To address challenges such as low absorption intensity, large spectral bandwidth, NIR spectra overlap, high information redundancy, and the strong collinearity of the whole spectrum [
46], variable selection methods are essential to extract useful wavelength variables. The CARS algorithm identifies key variables for modeling from thousands of wavenumbers, improving model predictability and reducing complexity [
47]. The CARS compression of characteristic bands for each soil type to less than 16% of the total wavenumber substantially reduces soil hyperspectral variable dimensions and computational complexity, thereby enhancing calibration model predictability [
48]. Previous research highlights two primary near-infrared starch-absorption ranges: 1063–1639 nm and 1834–2175 nm [
23], equivalent to wavenumber of 6101–9407 cm
−1 and 4598–5453 cm
−1. Zhang et al. observed significant differences in sorghum variety absorbance at 932 and 978 nm while assessing sorghum amylose and amylopectin using near-infrared techniques [
25]. Our study found that optimal model wavenumber points are concentrated in the 4000–7000 cm
−1 range, with additional points in the 10,000–12,000 cm
−1 range, consistent with prior findings, underscoring CARS’s suitability for enhancing near-infrared modeling and spectrum utilization.

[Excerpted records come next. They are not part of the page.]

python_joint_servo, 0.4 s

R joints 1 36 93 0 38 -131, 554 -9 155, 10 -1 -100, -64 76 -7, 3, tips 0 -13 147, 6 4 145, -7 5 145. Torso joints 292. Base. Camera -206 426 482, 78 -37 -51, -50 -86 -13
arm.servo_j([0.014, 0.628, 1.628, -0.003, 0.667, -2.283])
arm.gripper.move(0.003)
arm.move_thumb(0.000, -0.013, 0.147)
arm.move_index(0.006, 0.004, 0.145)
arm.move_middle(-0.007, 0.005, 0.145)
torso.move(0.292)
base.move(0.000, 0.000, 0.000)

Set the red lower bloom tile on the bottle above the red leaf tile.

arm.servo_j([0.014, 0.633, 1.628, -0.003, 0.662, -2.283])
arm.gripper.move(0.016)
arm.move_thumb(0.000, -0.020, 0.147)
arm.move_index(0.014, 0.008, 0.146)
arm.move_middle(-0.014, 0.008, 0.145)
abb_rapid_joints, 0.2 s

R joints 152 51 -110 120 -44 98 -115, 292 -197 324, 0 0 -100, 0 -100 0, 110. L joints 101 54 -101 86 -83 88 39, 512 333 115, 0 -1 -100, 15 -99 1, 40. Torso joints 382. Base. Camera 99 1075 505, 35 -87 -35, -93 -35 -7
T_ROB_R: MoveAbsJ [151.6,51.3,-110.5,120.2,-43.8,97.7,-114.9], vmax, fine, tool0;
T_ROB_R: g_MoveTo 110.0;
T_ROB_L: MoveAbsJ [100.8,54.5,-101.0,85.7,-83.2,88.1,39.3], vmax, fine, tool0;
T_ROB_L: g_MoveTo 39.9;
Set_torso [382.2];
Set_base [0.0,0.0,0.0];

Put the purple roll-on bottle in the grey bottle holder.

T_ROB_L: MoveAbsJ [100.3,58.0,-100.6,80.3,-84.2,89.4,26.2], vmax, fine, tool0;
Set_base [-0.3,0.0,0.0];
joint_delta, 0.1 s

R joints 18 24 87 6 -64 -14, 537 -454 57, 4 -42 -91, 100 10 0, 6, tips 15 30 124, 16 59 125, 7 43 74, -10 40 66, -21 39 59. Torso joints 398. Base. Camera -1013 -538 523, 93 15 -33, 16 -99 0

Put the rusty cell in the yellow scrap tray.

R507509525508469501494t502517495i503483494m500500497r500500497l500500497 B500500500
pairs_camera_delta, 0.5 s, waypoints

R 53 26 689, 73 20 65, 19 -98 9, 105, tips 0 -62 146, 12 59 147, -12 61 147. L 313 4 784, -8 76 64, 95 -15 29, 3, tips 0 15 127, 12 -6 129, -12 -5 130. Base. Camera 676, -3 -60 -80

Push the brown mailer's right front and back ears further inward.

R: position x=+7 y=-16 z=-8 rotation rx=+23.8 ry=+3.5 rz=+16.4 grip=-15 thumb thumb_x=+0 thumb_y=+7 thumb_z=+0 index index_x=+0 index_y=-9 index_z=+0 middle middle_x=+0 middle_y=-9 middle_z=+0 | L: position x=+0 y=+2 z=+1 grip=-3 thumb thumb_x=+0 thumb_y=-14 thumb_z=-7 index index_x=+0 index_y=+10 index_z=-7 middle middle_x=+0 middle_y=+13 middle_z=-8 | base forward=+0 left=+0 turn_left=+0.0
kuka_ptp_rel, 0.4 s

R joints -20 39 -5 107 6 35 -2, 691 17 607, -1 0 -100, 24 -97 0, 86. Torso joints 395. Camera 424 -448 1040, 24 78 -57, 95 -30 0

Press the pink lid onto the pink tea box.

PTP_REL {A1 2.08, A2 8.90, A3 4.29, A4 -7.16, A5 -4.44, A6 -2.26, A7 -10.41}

Recent advancements have achieved notable success in developing models using near-infrared spectroscopy combined with chemometric methods for the rapid determination of plant starch content [
49]. However, studies indicate that the spectral modeling of crushed samples often outperforms whole-grain spectrum modeling [
20,
22]. While modeling crushed samples minimally impacts the assessment of grain content as a raw food material [
50], it is less suitable for NIR technology applications in breeding, particularly in relation to predicting substance content in valuable seed materials. Recent research has significantly enhanced spectrum processing effectiveness, improving spectrum utilization efficiency. Some researchers have begun utilizing complete grain scan spectra for modeling, extracting more spectral information from samples while simplifying modeling workflows [
51]. Addressing the need for the rapid and non-destructive determination of amylose and amylopectin in sorghum breeding, Peiris et al. successfully developed a near-infrared model to directly detect linear chain and amylopectin in grains, achieving a correlation coefficient of about 0.8 [
52]. In this study, spectral processing methods were further optimized, refining characteristic spectral modeling and successfully establishing a near-infrared model capable of predicting total starch, amylose, amylopectin, and resistant starch content in Tartary buckwheat grains. The test series of the best model exhibited correlation coefficients above 0.93, indicating improved spectrum utilization efficiency and feasibility for predicting nutrients in whole-grain crops. Promisingly, near-infrared hyperspectral imaging technology has enabled models to detect starch content in individual corn kernels [
53,
54]. In this study, the CARS algorithm directly extracted useful variables from full Tartary buckwheat grain spectra. This approach simplifies work processes, eliminates the need for hulling or crushing Tartary buckwheat grains during modeling, and enhances model practicality for breeding purposes, improving breeding efficiency and reducing costs. Future steps will explore using near-infrared or hyperspectral imaging of individual Tartary buckwheat grains to develop rapid, non-destructive predictive models for various nutrient components, facilitating early-stage progeny screening in breeding efforts.